Curve Fitting Trend Analysis

Dozens (and dozens) of “AI” models have been developed over the past few years to provide you with “predictive” forecasts, insights, and analytics, but guess what? Not a SINGLE model has outdone classical curve-fitting trend analysis — and NOT a single model ever will. (This is because all these fancy-smancy black box solutions do is attempt to identify the record/transaction “fingerprint” that contains the most relevant data and then attempt to identify the “curve” or “line” to fit it too all at once, which means the upper bound is a classical model that uses the right data and fits to the right curve from the beginning, without wasting an entire plant’s worth of energy powering entire data centers as the algorithm repeatedly guesses random fingerprints and models until one seems to work well.)

And the reality is that these standard techniques (which have been refined since the 60s and 70s), which now run blindingly fast on large data sets thanks to today’s computing, can achieve 95% to 98% accuracy in some domains, with no misfires. A 95% accurate forecast on inventory, sales, etc. is pretty damn good and minimizes the buffer stock, and lead time, you need. Detailed, fine tuned, correlation analysis can accurately predict the impact of sales and industry events. And so on.

Going one step further, there exists a host of clustering techniques that can identify emergent trends in outlier behaviour as well as pockets of customers or demand. And so on. But chances are you aren’t using any of these techniques.

So given that most of you haven’t adopted any of this technology that has proven to be reliable, effective, and extremely valuable, why on earth would you want to adopt an unproven technology that hallucinates daily, might tell of your sensitive employees with hate speech, and even leak your data? It makes ZERO sense!

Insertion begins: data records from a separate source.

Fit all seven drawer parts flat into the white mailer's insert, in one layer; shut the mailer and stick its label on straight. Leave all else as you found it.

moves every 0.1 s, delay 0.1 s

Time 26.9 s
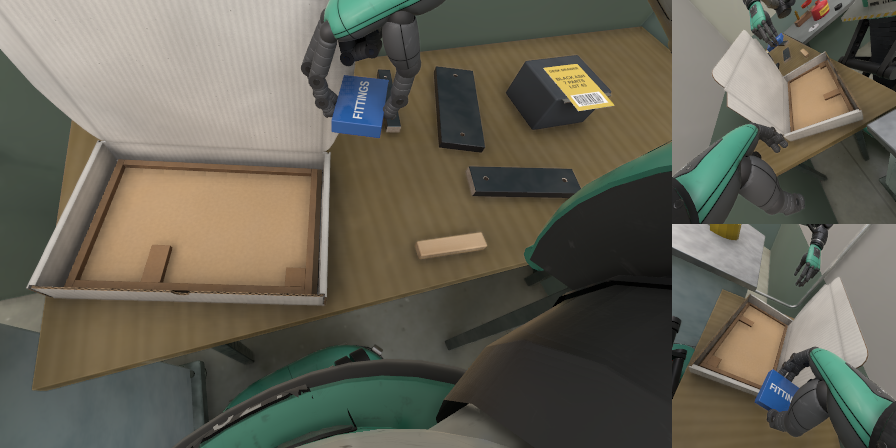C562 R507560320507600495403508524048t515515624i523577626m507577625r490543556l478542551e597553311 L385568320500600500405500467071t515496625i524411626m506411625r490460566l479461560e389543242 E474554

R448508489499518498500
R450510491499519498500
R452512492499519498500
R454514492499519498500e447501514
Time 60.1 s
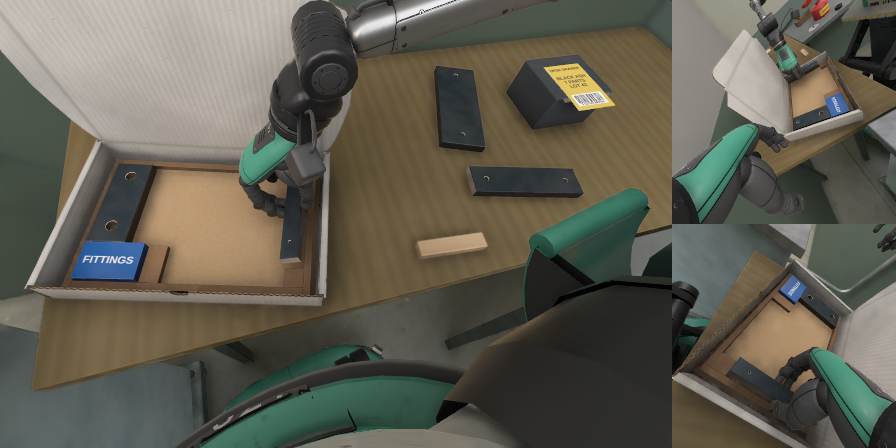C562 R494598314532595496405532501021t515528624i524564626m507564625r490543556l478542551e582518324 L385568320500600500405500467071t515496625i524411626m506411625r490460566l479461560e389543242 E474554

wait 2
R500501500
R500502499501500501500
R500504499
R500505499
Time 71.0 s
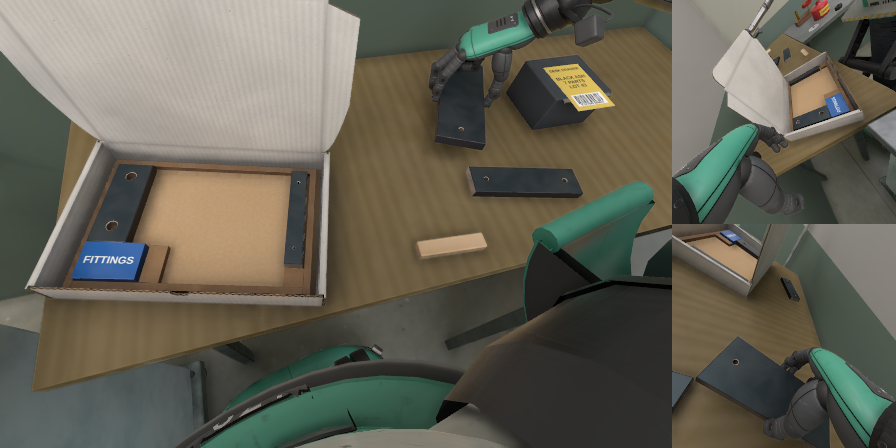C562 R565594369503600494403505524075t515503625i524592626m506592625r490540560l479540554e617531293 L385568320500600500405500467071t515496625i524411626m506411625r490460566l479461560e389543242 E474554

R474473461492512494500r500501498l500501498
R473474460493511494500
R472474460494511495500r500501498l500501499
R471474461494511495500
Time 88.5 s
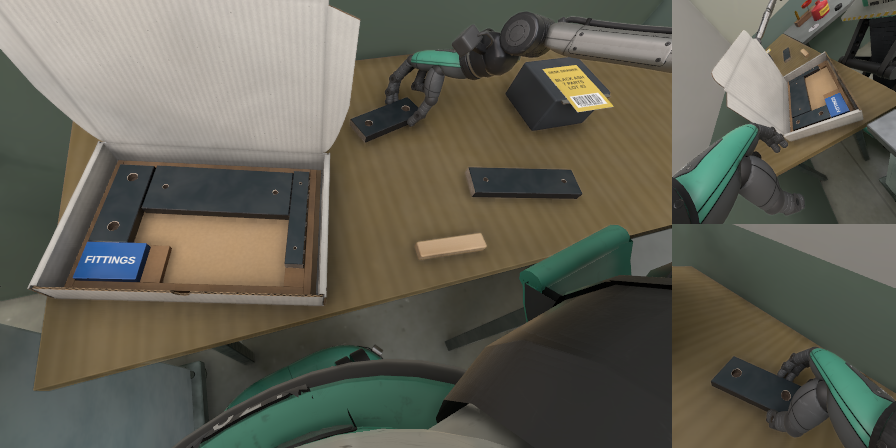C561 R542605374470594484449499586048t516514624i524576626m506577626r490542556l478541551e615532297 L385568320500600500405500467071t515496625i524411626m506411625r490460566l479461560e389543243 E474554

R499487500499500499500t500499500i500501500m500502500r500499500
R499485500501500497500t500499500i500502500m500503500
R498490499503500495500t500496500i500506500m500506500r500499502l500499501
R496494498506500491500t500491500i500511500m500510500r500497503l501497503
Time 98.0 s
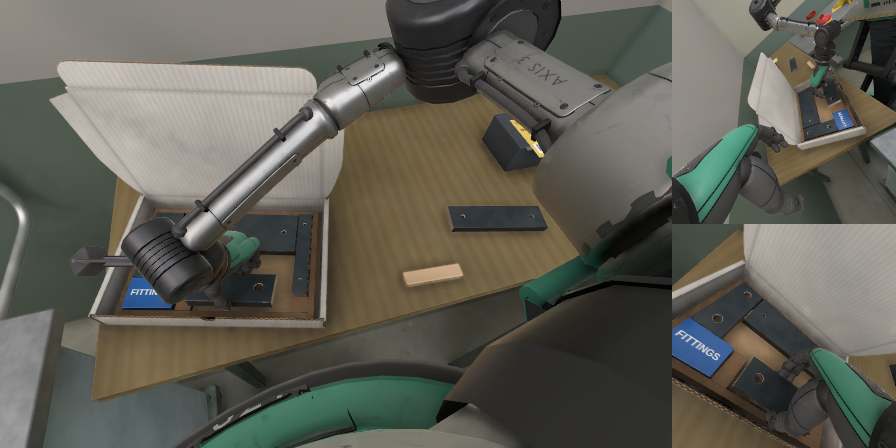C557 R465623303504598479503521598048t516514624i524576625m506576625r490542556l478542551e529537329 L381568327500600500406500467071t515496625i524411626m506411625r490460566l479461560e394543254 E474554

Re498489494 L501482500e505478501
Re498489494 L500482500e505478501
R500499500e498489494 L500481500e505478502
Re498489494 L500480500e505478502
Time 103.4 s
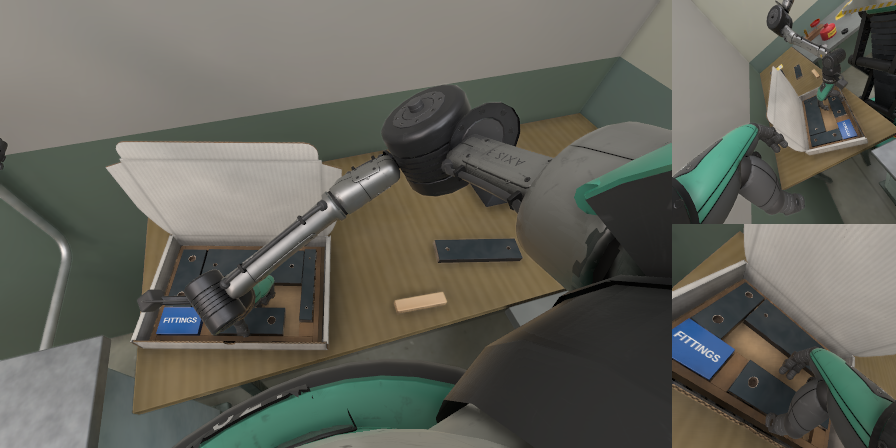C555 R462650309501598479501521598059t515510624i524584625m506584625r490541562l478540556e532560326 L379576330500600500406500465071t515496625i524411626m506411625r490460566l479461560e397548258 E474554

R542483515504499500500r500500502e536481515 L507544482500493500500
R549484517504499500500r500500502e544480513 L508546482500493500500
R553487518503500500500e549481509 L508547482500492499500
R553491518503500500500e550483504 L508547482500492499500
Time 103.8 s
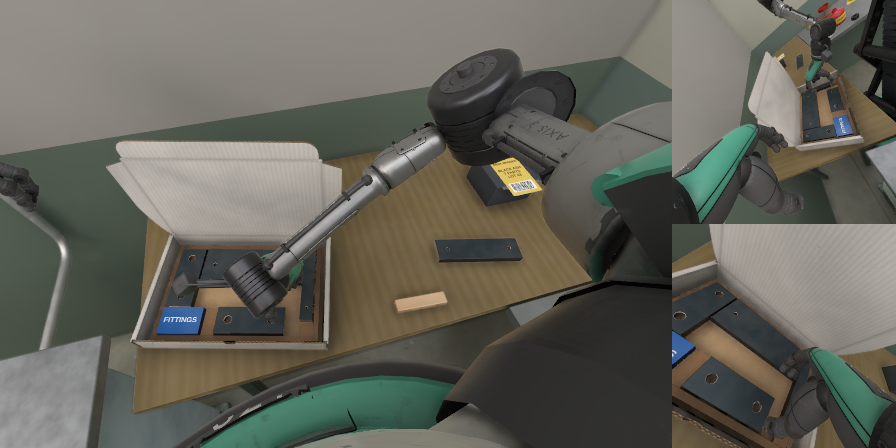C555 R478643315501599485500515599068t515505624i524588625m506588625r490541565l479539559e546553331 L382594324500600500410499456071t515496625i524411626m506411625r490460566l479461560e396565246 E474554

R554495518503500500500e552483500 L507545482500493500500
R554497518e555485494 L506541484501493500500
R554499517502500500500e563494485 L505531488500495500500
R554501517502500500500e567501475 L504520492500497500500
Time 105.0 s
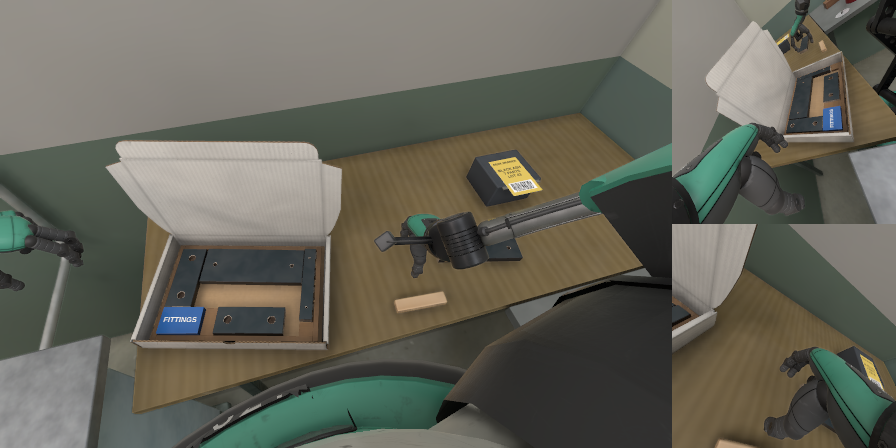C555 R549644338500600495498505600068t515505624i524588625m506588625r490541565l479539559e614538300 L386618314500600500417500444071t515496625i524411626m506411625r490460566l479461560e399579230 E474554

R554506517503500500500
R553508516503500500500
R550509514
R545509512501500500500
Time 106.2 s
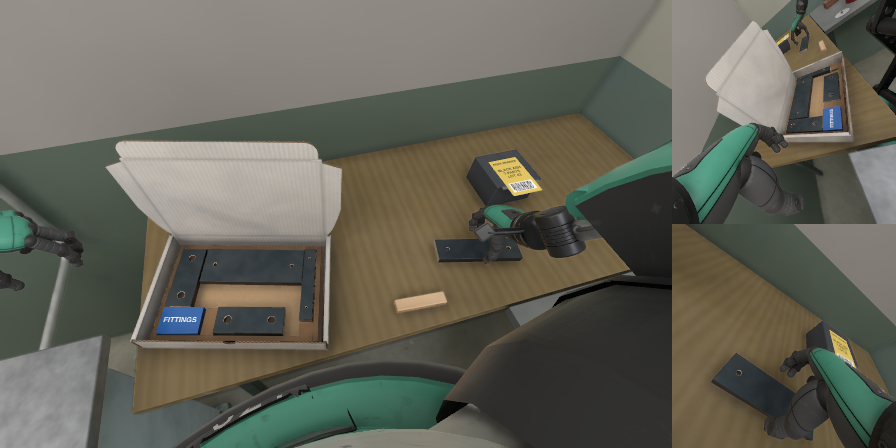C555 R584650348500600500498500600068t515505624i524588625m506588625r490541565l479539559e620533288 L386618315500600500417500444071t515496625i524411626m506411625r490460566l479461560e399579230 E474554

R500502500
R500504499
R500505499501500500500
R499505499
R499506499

While we admit that someday semi-private LLMs will be an appropriate solution for certain areas of your business where large amount of textual analysis is required on a regular basis, even these are still iffy today and can’t always be trusted. And the doctor doesn’t care how slick that chatbot is because if you have to spend days learning how to expertly craft a prompt just to get a single result, you might as well just learn to code and use a classic open source Neural Net library — you’ll get better, more reliable, results faster.

Keep an eye on the tech if you like, but nothing stops you from using the tech that works. Let your peers be the test pilots. You really don’t want to be in the cockpit when it crashes.

* And if you don’t understand why a deep understand of university level mathematics, preferably at the graduate level, is important, then you shouldn’t be touching the turkey who touches the Gen-AI solution with a 10-foot pole!